In an attempt to further contribute to the characterization of explosive compositions, small scale Floret tests were performed using four RDX grades, differing in product quality. A Floret test provides a measure – by indentation of a copper block – of detonation spreading or the initiability and shock wave divergence and is applied in particular to explosives used in initiation trains. Both as‐received RDX and PBXs (based on the AFX‐757 composition, a hard target penetrator explosive) containing these RDX grades were tested in the Floret test set‐up. It was found that the Floret test method, when applied to granular, as‐received RDX, was not able to discriminate between the overall RDX product qualities on the basis of the resulting volume of the indentation in the copper block. For the Floret test data of the PBX samples, a division into two parts, where one of the RDX lots shows a lower dent volume compared to the other RDX lots tested. Based on the results presented in this paper with granular RDX and a PBX composition and earlier results with a different type of PBX (based on PBXN‐109, an insensitive high explosive used in a wide range of munitions), the Floret test could be developed into a screening test for shock sensitivity and product quality, without the need for complex and large volume casting of specific PBX compositions.     

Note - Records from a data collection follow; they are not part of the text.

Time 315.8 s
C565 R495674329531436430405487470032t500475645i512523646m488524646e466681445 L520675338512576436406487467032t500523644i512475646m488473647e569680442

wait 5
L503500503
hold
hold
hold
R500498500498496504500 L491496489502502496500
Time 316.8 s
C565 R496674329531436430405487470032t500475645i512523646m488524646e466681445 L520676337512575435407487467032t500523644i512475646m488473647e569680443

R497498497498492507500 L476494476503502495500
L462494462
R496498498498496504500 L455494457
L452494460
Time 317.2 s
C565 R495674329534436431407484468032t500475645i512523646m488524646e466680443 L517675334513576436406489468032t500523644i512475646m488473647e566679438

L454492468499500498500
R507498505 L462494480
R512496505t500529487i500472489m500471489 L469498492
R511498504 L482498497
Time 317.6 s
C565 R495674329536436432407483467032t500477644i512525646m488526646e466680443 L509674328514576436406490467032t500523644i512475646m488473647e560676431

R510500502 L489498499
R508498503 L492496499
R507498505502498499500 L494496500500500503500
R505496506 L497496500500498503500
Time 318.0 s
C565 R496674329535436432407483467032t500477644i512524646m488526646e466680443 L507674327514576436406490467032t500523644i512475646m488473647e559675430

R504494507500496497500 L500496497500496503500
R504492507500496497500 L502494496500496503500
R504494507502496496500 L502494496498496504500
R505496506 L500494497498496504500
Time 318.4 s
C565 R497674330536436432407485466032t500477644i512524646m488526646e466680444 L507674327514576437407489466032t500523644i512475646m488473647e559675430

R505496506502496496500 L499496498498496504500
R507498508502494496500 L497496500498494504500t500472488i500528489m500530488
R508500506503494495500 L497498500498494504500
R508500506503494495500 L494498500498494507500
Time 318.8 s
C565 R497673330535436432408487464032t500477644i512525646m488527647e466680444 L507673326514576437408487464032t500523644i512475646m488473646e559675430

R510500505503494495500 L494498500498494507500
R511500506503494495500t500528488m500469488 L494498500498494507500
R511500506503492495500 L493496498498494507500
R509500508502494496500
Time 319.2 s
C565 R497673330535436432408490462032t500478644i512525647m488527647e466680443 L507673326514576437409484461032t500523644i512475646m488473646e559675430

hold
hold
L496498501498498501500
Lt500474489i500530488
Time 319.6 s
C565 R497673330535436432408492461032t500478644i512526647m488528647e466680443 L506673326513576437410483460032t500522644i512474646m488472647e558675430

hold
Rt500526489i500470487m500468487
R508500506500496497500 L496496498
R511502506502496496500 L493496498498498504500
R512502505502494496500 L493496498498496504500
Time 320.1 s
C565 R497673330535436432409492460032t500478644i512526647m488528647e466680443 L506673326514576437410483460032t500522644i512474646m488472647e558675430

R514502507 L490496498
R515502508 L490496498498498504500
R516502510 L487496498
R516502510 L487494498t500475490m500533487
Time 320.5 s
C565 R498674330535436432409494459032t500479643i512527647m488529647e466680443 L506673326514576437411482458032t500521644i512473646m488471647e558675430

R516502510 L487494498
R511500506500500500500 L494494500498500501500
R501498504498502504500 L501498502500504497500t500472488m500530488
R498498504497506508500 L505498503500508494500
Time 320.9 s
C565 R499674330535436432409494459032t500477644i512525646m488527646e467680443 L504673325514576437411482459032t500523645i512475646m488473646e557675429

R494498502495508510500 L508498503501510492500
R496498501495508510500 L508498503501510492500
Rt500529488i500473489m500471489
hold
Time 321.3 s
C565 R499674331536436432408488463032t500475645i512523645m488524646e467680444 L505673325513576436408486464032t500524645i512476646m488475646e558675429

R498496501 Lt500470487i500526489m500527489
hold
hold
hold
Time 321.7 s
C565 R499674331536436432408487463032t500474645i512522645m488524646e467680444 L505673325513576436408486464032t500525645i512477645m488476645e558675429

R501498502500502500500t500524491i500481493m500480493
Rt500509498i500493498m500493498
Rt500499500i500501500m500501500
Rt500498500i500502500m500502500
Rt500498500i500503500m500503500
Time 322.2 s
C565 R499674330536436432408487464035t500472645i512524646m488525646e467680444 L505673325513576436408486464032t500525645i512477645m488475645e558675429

Relationship Between RDX Properties and Sensitivity

An interlaboratory comparison of seven lots of commercially available RDX was conducted to determine what properties of the nitramine particles can be used to assess whether the RDX has relatively high or relatively low sensitivity. The materials chosen for the study were selected to give a range of HMX content, manufacturing process and reported shock sensitivity. The results of two different shock sensitivity tests conducted on a PBX made with the RDX lots in the study showed that there are measurable differences in the shock sensitivity of the PBXs, but the impact sensitivity for all of the lots is essentially the same. Impact sensitivity is not a good predictor of shock sensitivity for these types of RDX. Although most RDX that exhibits RS has low HMX content, that characteristic alone is not sufficient to guarantee low sensitivity. A range of additional analytical chemistry tests were conducted on the material; two of these (HPLC and DSC) are discussed within.